Generation of Long-Acting Coagulation Factor VIII for the Treatment of Haemophilia A

Background: Haemophilia A is an X-linked bleeding disorder resulting from dysregulation of clotting factor VIII (FVIII) during haemostasis. Predominant mode of treatment is by replacement therapy with recombinant FVIII (rFVIII) on demand or as a prophylaxis (Berntorp et al., 2003, Gouider et al., 2015). While there are a number of rFVIII products either in development or recently licensed with delayed clearance, none have a plasma half-life of >1.6 times that of native FVIII due to the dominant influence of von Willebrand factor (VWF) as all current commercial rFVIII products depend on binding to VWF for intravascular stability. However, the interaction facilitates plasma clearance via the VWF-mediated pathway, thus limiting the plasma half-life (Fischer et al., 2009). Here, a new technology for generating a long-acting rFVIII that functions independent of VWF was investigated. Objective: To develop a novel longer acting FVIII with a limited interaction with VWF and an extended plasma half-life via a fusion of rFVIII with an inactivated rFIX.
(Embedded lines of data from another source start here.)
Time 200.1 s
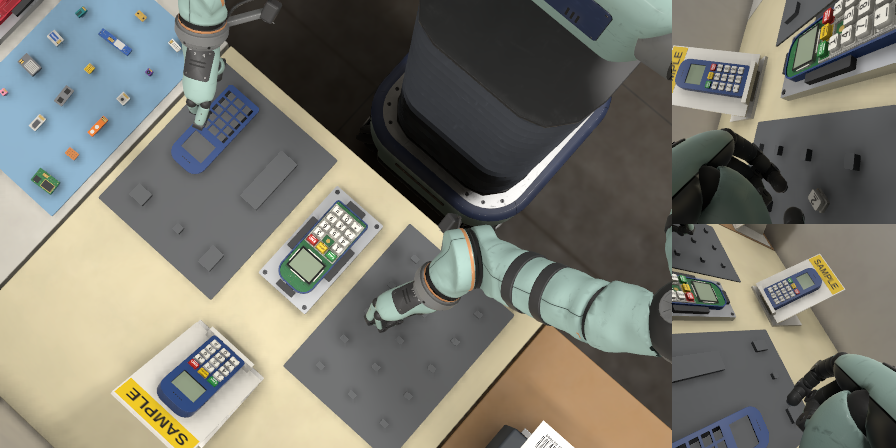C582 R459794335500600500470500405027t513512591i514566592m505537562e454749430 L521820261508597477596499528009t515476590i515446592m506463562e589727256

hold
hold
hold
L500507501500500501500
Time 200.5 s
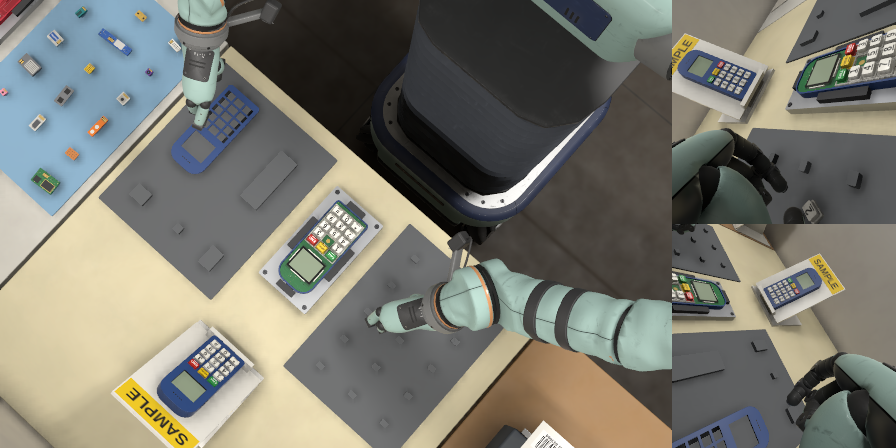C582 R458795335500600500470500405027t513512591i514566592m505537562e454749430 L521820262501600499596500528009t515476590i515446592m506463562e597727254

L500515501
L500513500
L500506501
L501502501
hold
Hypothesis: The fusion of FVIII to inactive FIX will create steric hindrance for binding to VWF and FVIII clearance receptors and thereby delay the in vivo clearance of FVIII.
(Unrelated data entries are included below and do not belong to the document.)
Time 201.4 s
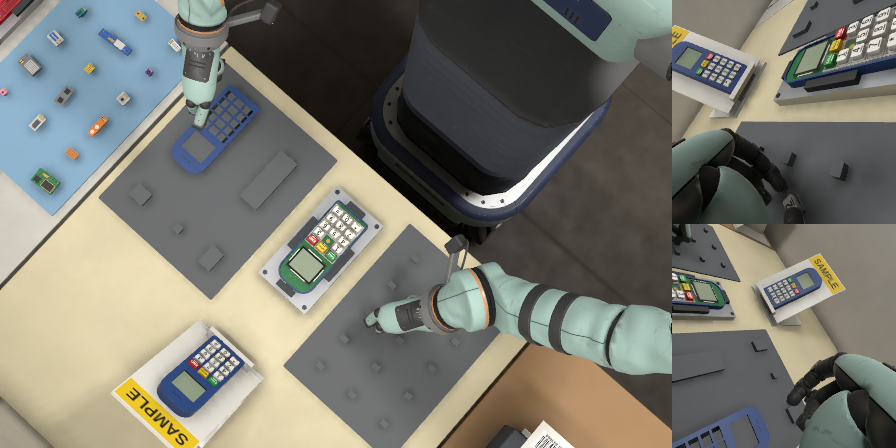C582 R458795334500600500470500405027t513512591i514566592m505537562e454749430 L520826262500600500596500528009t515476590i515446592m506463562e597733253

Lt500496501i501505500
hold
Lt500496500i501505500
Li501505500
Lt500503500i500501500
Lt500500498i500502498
Methods: Two novel rFVIII molecules were generated by fusion of FVIII to an inactivated factor IX designated 13A1FVIII and 13B1FVIII. Both FVIII fusions were cloned and expressed in mammalian cells (CHO Flp-In and HEK293c18), protein expression was confirmed by Western blotting and biological activity assessed in a chromogenic assay. In vitro haemostatic potential of the lead FVIII-fusion (13A1FVIII) was evaluated in an activated partial thromboplastin time (aPTT) and thrombin generation (TGA) assays while the in vivo efficacy was assessed in a tail vein transection (TVT) bleeding model. The plasma clearance was assessed in both a preliminary and repeat PK/PD studies in VWF/FVIII double knock out mice and FVIII single knockout mice relative to Advate FVIII.
Results: 13A1FVIII demonstrated more biological activity than 13B1FVIII in a chromogenic assay (5.58 IU/mL vs 1.22 IU/mL respectively) and so 13A1FVIII was taken forward for in vivo studies. Protein purification of 13A1FVIII was achieved by affinity chromatography with >95% purity as judged by silver staining. In vitro, 13A1FVIII was stable on storage and biological activity was confirmed in TGA and aPTT assays. In a pilot PK study using VWF/FVIII double knock out (DKO) mice, 13A1FVIII exhibited a reduced plasma clearance over Advate FVIII (terminal half-life of 32 hours vs 12 hours, respectively). However, the data from a repeat PK study in F8KO/DKO mice showed that the plasma clearance of 13A1FVIII is remarkably similar to that of Advate FVIII; both demonstrating half-lives of 7.2 vs 8.8 hours for F8KO and 51 vs 59 hours in DKO mice, respectively. In the TVT bleeding model there was no significant difference in bleed times, although Advate FVIII demonstrated a better haemostatic efficacy in TVT at 15 minutes whereas 13A1FVIII FVIII-showed reduced blood loss and bleeding time at 24 hours.
Conclusions: The 13A1FVIII fusion of FVIII to inactivated FIX was stable and biologically active in vitro. However, in vivo, the 13A1FVIII fusion had similar clearance and activity to a third generation FVIII. The results suggest the FVIII and inactivated FIX fusion is being inactivated through the same pathway as native FVIII in vivo and that the current fusion molecule is not stable in vivo.